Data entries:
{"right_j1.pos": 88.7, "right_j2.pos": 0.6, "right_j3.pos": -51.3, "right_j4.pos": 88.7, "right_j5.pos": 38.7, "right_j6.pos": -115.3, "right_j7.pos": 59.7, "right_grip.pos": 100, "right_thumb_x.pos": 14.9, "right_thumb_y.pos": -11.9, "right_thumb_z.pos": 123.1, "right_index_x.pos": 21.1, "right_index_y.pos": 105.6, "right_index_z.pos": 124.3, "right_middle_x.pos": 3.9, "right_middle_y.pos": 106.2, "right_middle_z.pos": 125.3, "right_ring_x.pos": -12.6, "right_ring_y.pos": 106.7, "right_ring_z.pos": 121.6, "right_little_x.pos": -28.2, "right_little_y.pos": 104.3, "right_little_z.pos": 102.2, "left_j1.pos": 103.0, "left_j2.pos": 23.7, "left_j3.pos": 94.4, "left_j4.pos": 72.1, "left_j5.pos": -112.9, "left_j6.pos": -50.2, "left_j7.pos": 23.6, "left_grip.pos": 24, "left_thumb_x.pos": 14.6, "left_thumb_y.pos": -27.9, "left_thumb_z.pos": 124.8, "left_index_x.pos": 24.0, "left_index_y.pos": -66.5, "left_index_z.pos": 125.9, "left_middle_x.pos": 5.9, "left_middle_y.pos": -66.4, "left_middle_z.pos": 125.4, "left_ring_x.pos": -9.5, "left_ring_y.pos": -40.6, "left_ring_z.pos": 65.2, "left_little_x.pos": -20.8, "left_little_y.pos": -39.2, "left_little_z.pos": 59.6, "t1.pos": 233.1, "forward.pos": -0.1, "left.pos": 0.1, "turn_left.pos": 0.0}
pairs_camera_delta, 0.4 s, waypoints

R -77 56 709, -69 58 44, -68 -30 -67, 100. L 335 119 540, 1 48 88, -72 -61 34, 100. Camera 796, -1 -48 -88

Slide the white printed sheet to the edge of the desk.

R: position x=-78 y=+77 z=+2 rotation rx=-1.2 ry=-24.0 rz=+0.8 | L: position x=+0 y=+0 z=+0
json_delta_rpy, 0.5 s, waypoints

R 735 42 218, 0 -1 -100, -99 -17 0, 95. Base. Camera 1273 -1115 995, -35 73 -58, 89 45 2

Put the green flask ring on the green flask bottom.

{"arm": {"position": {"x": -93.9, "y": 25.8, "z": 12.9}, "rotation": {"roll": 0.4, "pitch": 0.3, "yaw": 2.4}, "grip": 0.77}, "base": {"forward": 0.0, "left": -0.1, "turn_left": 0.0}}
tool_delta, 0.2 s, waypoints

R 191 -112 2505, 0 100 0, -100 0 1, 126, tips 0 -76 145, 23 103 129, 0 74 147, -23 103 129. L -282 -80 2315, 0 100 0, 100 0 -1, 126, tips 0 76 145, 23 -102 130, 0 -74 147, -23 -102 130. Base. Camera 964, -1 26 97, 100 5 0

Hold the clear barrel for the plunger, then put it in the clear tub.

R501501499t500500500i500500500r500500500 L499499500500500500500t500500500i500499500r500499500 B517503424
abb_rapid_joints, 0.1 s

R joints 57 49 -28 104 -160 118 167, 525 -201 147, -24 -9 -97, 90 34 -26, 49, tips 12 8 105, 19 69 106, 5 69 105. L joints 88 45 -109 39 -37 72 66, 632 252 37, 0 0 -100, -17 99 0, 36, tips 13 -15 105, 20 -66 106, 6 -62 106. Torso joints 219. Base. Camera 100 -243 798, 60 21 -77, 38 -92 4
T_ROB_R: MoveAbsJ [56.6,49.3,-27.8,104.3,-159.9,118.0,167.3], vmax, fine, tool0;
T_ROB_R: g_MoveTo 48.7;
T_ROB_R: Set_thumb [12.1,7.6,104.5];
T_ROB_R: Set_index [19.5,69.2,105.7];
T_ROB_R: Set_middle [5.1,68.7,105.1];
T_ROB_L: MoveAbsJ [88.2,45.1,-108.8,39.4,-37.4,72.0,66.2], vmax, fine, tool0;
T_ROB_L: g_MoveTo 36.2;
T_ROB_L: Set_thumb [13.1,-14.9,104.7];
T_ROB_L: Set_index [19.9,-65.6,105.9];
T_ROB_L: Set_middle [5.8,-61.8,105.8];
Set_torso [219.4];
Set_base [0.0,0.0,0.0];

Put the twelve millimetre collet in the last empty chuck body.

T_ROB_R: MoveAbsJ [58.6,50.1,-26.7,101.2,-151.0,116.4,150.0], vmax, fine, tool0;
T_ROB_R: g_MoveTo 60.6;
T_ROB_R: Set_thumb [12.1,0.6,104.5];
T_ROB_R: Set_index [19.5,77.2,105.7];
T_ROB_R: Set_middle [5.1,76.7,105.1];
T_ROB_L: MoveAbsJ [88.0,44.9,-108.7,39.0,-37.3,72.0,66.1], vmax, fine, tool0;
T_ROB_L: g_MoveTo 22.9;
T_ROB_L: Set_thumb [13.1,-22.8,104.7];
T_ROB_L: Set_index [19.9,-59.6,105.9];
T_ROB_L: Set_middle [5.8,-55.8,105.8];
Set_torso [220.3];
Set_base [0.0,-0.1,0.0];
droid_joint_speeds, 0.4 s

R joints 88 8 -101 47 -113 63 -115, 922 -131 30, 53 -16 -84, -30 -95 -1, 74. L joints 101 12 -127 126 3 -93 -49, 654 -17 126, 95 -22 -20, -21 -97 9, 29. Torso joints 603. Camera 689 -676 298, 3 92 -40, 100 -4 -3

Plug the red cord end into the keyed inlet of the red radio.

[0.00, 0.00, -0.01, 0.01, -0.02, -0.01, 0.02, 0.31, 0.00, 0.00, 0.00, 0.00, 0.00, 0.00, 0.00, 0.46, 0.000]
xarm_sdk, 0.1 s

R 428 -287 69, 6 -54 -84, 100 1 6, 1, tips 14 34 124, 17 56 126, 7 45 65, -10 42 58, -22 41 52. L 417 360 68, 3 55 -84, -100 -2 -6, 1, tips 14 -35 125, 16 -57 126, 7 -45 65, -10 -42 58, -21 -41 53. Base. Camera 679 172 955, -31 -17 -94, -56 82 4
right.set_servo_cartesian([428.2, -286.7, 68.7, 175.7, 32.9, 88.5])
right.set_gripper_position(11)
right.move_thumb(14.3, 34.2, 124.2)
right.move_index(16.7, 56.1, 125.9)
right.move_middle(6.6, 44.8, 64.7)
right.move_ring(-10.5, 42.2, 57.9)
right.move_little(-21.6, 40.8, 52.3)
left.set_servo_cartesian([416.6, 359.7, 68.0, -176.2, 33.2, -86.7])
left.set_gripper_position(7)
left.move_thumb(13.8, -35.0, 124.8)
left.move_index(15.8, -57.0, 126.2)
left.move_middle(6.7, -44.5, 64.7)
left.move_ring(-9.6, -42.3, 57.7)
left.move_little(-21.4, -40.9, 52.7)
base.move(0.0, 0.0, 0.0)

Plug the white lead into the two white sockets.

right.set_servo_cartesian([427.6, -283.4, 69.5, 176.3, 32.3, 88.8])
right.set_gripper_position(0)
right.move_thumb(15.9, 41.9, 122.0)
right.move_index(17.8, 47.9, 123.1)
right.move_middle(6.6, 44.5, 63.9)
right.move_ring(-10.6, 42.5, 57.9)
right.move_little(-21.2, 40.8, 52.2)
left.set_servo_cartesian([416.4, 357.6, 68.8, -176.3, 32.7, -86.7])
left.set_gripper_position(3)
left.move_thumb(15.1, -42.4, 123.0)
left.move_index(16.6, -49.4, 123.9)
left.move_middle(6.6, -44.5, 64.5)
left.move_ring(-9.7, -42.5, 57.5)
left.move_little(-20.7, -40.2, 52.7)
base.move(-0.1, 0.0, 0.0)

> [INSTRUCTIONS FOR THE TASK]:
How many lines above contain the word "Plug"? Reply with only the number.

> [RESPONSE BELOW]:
2